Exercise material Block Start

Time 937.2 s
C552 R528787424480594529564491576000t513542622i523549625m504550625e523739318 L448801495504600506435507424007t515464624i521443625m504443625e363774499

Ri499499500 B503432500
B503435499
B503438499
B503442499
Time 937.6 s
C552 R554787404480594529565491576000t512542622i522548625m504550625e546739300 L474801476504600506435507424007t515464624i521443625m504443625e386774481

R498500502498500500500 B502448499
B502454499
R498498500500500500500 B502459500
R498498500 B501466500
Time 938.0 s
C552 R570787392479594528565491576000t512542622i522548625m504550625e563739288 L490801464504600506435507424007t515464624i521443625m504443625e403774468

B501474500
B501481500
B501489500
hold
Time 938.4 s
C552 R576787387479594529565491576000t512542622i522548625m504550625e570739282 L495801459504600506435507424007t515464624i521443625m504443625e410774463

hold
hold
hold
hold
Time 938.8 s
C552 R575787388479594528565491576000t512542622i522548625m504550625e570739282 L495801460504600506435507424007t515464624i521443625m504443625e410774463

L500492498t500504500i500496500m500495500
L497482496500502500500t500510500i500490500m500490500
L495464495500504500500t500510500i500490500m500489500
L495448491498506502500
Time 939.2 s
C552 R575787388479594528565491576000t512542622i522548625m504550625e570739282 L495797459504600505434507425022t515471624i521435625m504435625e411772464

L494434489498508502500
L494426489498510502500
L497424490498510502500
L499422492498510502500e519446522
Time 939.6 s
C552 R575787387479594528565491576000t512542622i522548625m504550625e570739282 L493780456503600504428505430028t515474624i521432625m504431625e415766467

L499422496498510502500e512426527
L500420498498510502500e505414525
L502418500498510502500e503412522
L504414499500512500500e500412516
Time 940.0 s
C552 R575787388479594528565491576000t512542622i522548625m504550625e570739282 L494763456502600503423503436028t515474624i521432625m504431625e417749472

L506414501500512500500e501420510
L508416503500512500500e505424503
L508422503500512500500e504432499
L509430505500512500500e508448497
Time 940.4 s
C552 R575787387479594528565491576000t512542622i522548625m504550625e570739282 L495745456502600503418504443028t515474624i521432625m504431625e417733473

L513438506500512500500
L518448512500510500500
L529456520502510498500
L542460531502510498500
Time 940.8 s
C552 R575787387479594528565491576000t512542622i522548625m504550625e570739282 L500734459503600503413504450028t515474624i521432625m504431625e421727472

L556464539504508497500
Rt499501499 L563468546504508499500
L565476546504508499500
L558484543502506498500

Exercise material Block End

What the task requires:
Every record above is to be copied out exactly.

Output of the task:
Time 937.2 s
C552 R528787424480594529564491576000t513542622i523549625m504550625e523739318 L448801495504600506435507424007t515464624i521443625m504443625e363774499

Ri499499500 B503432500
B503435499
B503438499
B503442499
Time 937.6 s
C552 R554787404480594529565491576000t512542622i522548625m504550625e546739300 L474801476504600506435507424007t515464624i521443625m504443625e386774481

R498500502498500500500 B502448499
B502454499
R498498500500500500500 B502459500
R498498500 B501466500
Time 938.0 s
C552 R570787392479594528565491576000t512542622i522548625m504550625e563739288 L490801464504600506435507424007t515464624i521443625m504443625e403774468

B501474500
B501481500
B501489500
hold
Time 938.4 s
C552 R576787387479594529565491576000t512542622i522548625m504550625e570739282 L495801459504600506435507424007t515464624i521443625m504443625e410774463

hold
hold
hold
hold
Time 938.8 s
C552 R575787388479594528565491576000t512542622i522548625m504550625e570739282 L495801460504600506435507424007t515464624i521443625m504443625e410774463

L500492498t500504500i500496500m500495500
L497482496500502500500t500510500i500490500m500490500
L495464495500504500500t500510500i500490500m500489500
L495448491498506502500
Time 939.2 s
C552 R575787388479594528565491576000t512542622i522548625m504550625e570739282 L495797459504600505434507425022t515471624i521435625m504435625e411772464

L494434489498508502500
L494426489498510502500
L497424490498510502500
L499422492498510502500e519446522
Time 939.6 s
C552 R575787387479594528565491576000t512542622i522548625m504550625e570739282 L493780456503600504428505430028t515474624i521432625m504431625e415766467

L499422496498510502500e512426527
L500420498498510502500e505414525
L502418500498510502500e503412522
L504414499500512500500e500412516
Time 940.0 s
C552 R575787388479594528565491576000t512542622i522548625m504550625e570739282 L494763456502600503423503436028t515474624i521432625m504431625e417749472

L506414501500512500500e501420510
L508416503500512500500e505424503
L508422503500512500500e504432499
L509430505500512500500e508448497
Time 940.4 s
C552 R575787387479594528565491576000t512542622i522548625m504550625e570739282 L495745456502600503418504443028t515474624i521432625m504431625e417733473

L513438506500512500500
L518448512500510500500
L529456520502510498500
L542460531502510498500
Time 940.8 s
C552 R575787387479594528565491576000t512542622i522548625m504550625e570739282 L500734459503600503413504450028t515474624i521432625m504431625e421727472

L556464539504508497500
Rt499501499 L563468546504508499500
L565476546504508499500
L558484543502506498500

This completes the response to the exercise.